NOPE's first event of 2010 will be at the Statehouse in Trenton on Thursday, January 7, 2010, as we lobby passage of S3017 (the companion to House legislation A4159, which has passed late last month) initiated by Senator Jennifer Beck and to be heard by the Senate Community and Urban Affairs Committee at 10 a.m. Anyone wishing to join us should meet at Colts Neck Town Hall that morning at 9 a.m. (we ask that you provide your own transportation to Trenton or carpool with a friend) and can contact NOPE legislative liaison Elaine Mann at 732.308.0021 for more details.

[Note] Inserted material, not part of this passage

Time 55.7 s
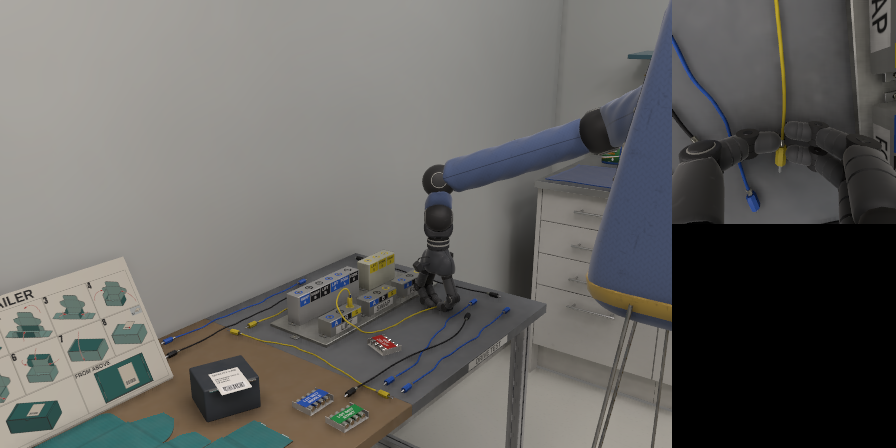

Passage by the Senate and Governor will prevent the state's DEP and DOT from issuing any permits to the DoN until a full financial impact study is conducted by the NJ Treasurer. In our opinion, this will create another significant roadblock to the DoN in its effort to meet an April 30, 2010, deadline to let developer Laurelwood Homes, LLC, build the unimpeded access road to the homes and potentially cause a breach of contract that could prompt the developer to sue for a buyout (from the Department of Navy) of the contract. We ask that anyone who has the WHITE POSTCARDS we distributed at the October 27, 2009 rally and thereafter to return these signed cards to their NOPE contacts by Wednesday night, since we will be taking them to Trenton on Thursday.